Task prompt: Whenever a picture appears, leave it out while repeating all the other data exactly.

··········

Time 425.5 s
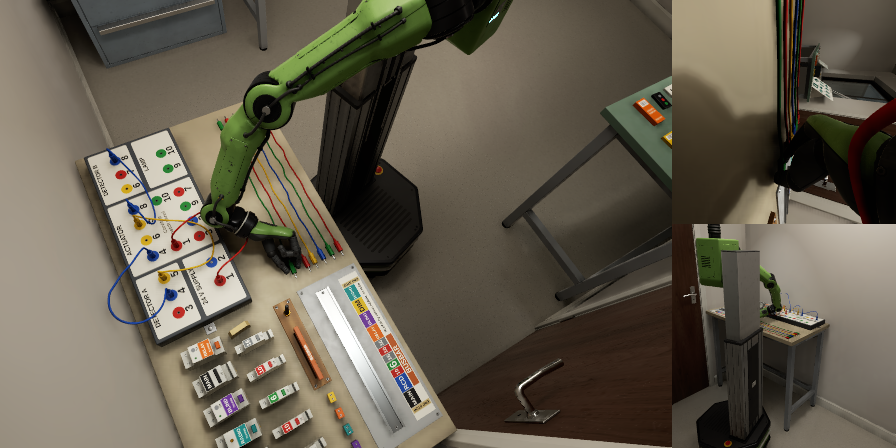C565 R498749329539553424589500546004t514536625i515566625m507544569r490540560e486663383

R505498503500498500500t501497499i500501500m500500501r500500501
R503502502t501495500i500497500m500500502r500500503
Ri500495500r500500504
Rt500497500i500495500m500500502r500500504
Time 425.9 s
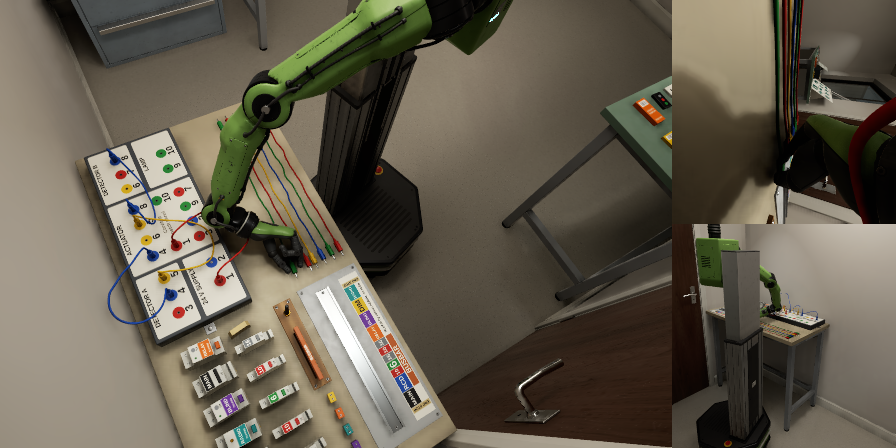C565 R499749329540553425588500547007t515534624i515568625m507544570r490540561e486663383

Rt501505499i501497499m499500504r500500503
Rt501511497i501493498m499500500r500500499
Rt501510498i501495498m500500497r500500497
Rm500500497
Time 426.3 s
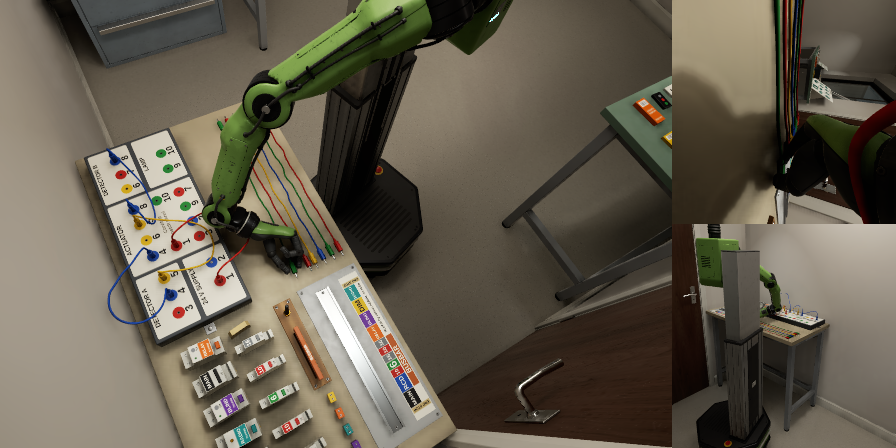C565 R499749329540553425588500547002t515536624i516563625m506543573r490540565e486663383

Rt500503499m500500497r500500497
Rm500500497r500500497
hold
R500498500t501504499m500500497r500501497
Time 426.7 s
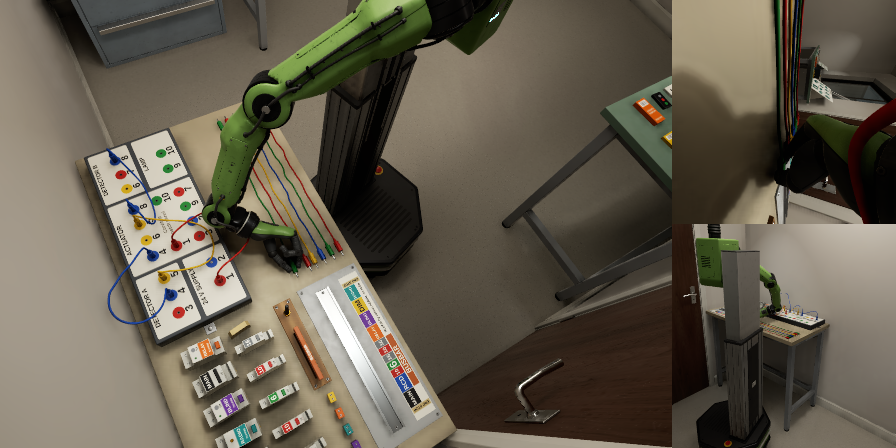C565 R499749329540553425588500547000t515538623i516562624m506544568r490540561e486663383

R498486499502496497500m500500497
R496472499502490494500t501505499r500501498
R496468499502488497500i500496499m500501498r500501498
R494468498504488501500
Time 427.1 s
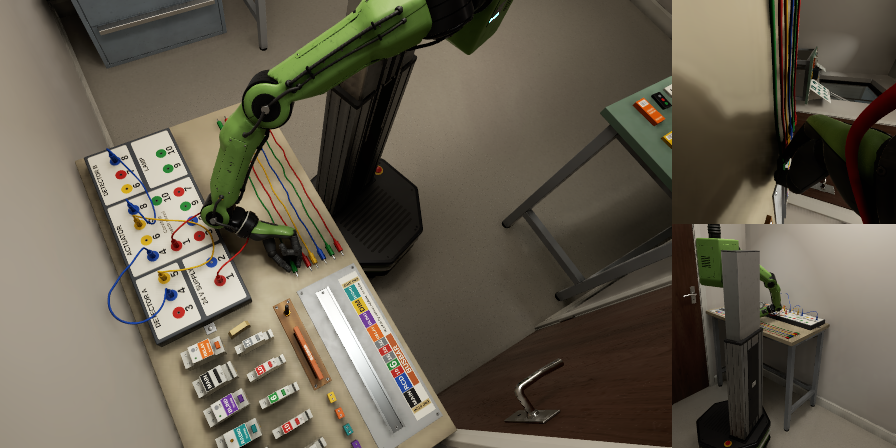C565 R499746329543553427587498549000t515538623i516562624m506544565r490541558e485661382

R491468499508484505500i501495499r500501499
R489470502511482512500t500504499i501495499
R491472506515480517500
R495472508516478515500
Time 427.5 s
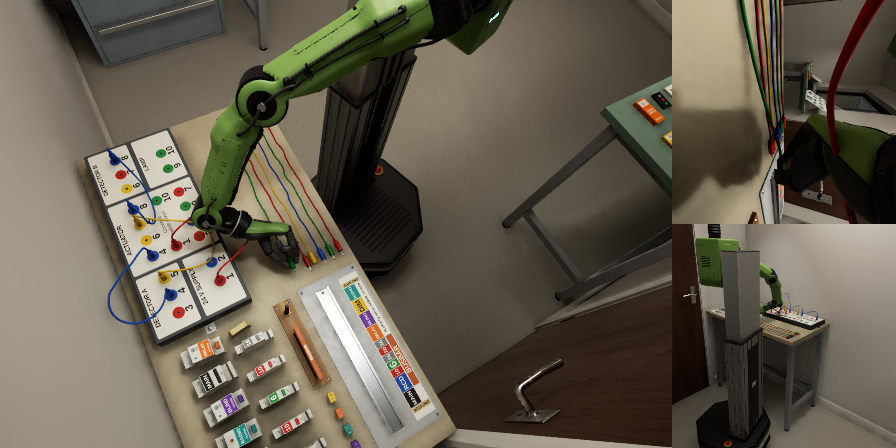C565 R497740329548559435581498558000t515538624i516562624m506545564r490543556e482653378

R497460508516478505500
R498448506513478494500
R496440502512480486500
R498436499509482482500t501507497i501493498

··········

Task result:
Time 425.5 s
C565 R498749329539553424589500546004t514536625i515566625m507544569r490540560e486663383

R505498503500498500500t501497499i500501500m500500501r500500501
R503502502t501495500i500497500m500500502r500500503
Ri500495500r500500504
Rt500497500i500495500m500500502r500500504
Time 425.9 s
C565 R499749329540553425588500547007t515534624i515568625m507544570r490540561e486663383

Rt501505499i501497499m499500504r500500503
Rt501511497i501493498m499500500r500500499
Rt501510498i501495498m500500497r500500497
Rm500500497
Time 426.3 s
C565 R499749329540553425588500547002t515536624i516563625m506543573r490540565e486663383

Rt500503499m500500497r500500497
Rm500500497r500500497
hold
R500498500t501504499m500500497r500501497
Time 426.7 s
C565 R499749329540553425588500547000t515538623i516562624m506544568r490540561e486663383

R498486499502496497500m500500497
R496472499502490494500t501505499r500501498
R496468499502488497500i500496499m500501498r500501498
R494468498504488501500
Time 427.1 s
C565 R499746329543553427587498549000t515538623i516562624m506544565r490541558e485661382

R491468499508484505500i501495499r500501499
R489470502511482512500t500504499i501495499
R491472506515480517500
R495472508516478515500
Time 427.5 s
C565 R497740329548559435581498558000t515538624i516562624m506545564r490543556e482653378

R497460508516478505500
R498448506513478494500
R496440502512480486500
R498436499509482482500t501507497i501493498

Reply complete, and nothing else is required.